We are where we are naturally, so all we need do is be natural where we are by not acting as if we could possibly own wherever that is — it’s all Gaia admiring herself through myriad eyes seeing their various versions like a good yawn and stretch feels to my body.

Have a good day and love your mother.



Addendum: As an unsolicited testimony to the effectiveness of the subliminal influence my people may exert upon the collective consciousness that is Gaia, I swear I did not know until just now, 7:53 PM, that today is Columbus Day. I felt a small sense of anxious urgency to finishing it, but that is pretty common when a post is bound to gore a few oxen.

Friday, August 14, 2009

MEAT SPACE


It’s my favorite new term. I found it in a chat between programmers speaking about the effects of virtual reality’s influence on “meat space”. I like it for a number of reasons, the primary of which is its delineation of the threshold between being absorbed in ideating the potential of infinite possibilities in the mental, meditative, cyber space of the mind, and the singular, final realization resulting from action taken in material, “real” reality, meat space. You need only type “threshold” or “golden rule” into the blog search text block at the top of the page to find my previous posts to see how many times the concept comes up for me and what I feel about the existence of such a separation between thought and action; the interim where golden rule contemplation of ethical intent is required for harmony among humans.

This new slant on the threshold also suggests another pair of halves in my oft returned to theme of a species split. This time it’s between the entertained and the entertainers. Our culture is becoming defined by the amount of energy exerted by a service industry to supplant the energy required for the direct experience of nature so shunned by the served. There was a level of cultural depth not delved by the sifi blockbuster, Matrix: all the humans being milked for their energy were supposedly entrapped into such an existence. The tangent it suggested to me was the quite possible result of humans existing within western culture readily volunteering for the milking in return for being permanently entertained by electronic feed from only the most adrenalin soaked experiences continually being culled from wired sensory systems of humans (entertainers) being rewarded most for experiencing the most sensually entertaining activities in meat space. What a deal all around; meat space life as manna of porn heating cyber space up to room temperature.

The humans not wired at either end in such a future will be those who aren’t now — the indigenous cultures, to which many may repair by merely getting real about life on earth.
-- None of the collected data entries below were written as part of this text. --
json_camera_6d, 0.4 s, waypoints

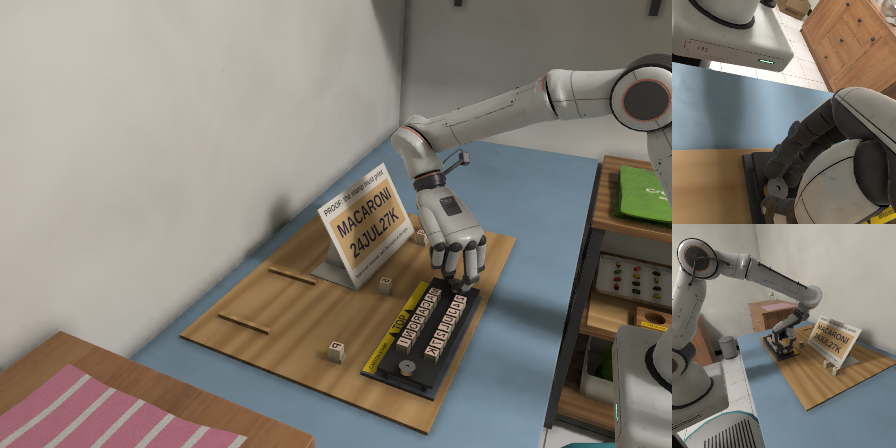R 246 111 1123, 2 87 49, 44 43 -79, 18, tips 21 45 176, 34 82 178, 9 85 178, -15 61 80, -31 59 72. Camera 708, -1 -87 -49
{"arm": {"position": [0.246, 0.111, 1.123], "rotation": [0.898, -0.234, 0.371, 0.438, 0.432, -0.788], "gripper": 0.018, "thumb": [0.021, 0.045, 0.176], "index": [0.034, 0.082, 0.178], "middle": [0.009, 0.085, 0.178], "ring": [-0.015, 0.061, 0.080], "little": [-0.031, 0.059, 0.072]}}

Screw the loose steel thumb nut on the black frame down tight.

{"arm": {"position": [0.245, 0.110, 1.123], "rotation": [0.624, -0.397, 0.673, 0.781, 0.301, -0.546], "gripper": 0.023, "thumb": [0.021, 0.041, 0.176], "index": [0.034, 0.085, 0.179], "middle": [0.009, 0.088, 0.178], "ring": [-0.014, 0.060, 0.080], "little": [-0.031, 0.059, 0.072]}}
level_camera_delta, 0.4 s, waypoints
Jose Phillip Farmer’s series, Dayworld, described a world whose artificially boosted rate of reproduction was solved just as artificially as western culture seems destined always to try, by keeping dormant 6/7ths of the population 6/7ths of the time so that 1/7th of the population enjoys the world and its facilities one day per week in rotating occupation of meat space with, one supposes, no consciousness of the other six except how the day before left your house, did your job, etc. I imagine such people living seven times longer in a cultural world changing seven times faster would eventually dissolve like anything held too close to the heat.
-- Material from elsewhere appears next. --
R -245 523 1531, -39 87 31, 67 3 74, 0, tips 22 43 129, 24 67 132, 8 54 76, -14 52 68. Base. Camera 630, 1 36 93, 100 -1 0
No matter how we stack ‘em, the planet cannot sustain the population resulting from our insisting on artificially increasing food production and refusing to artificially limit the birth rate with contraception and incentives for smaller families. These are those interesting times the ancients supposedly cursed us with by telling fairy tales we had to close our eyes to believe. Meat space has more going on than any tale can nail. Just trimming off the fat is a lifetime activity.